There’s no doubt in my mind, being able to look into what is happening inside a server, blade or stack of servers and correlate those activities with what is happening outside on the network is extremely valuable. It’s what allows firms to really gain that end-to-end understanding of what is going on in their environment.
Components are starting to consolidate. Market data engines and matching engines, pricing engines and gateways are being pulled together, often into a single application or server, and are now communicating via memory.
This can present problems because with classic network based monitoring you would only be able to see a message going into this big blob of activity and a message coming out again. If this takes a second, that’s huge, usually, it’s simply too much. But realistically now what?
There could be several applications working away inside, there could be network cards and their stack, and the operating system, plus additional applications. Without a view inside this big blob of “stuff” how can you possibly know where the excess time was spent? And if you don’t know that, how do you know what it is you need to do to fix it?
With a view inside you can monitor a message as it goes in, see it as it crosses the network interface card, then the operating system and then as it enters the application. This drill down provides a detailed understanding of what is happening internally. So you can find out where the problem is and zoom in. In testing environments, where you are testing the integration of multiple applications into one server, it’s particularly important to be able to do this.

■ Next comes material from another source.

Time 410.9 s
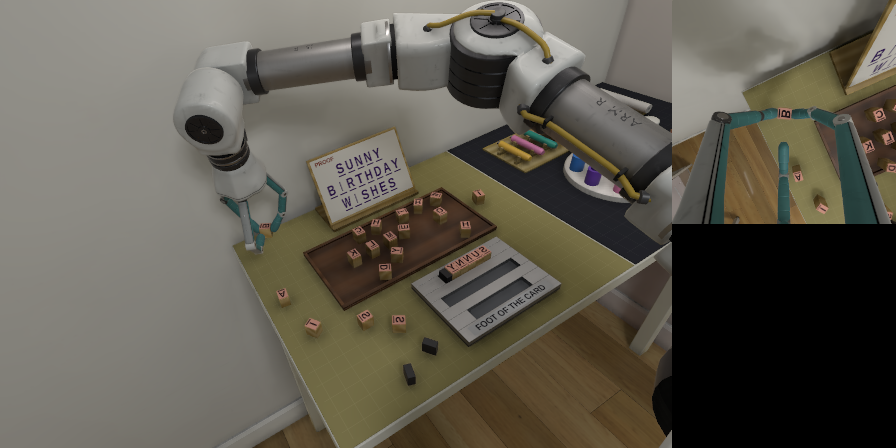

To enable our clients to gain this detailed visibility, Velocimetrics has Application Tap. It’s used in different ways. For instance, one of our clients is currently building a new network protocol and they don’t want to build decoders just yet as they will change with each version of the protocol’s development. This client uses Application Tap in their testing environment to measure performance, once they get the performance they want, they’ll then settle on a spec.
Using Application Tap means they can do all this testing, see what’s happening inside the application and correlate the timings with what is happening on the wire. Then they’ll write the decoder once, not potentially 100 times. It really is a way of dividing and conquering what you can do from the outside, with minimal impact on the application in terms of performance.
We’ve also seen clients use Application Tap to measure the performance of a very particular piece of hardware and to determine which change to their system caused a problem.
With Application Tap, when changes are introduced clients can see what is happening inside their server. If a client is replacing all of their network interface cards and messages are now taking extra time within the server, the client can measure the timings of all hops inside the server and determine which change caused the difference.
It’s not just about understanding the overall change, but whether different components were stable when various changes were introduced. It enables clients to see if they replace just one thing how everything is behaving, for instance, if they upgrade their operating system, with Application Tap, they can see what has changed.
It’s about being able to see what happened not just from the outside but from the inside too. And this level of visibility, especially in testing environments, where you are trying to work out what is going on, can be incredibly useful.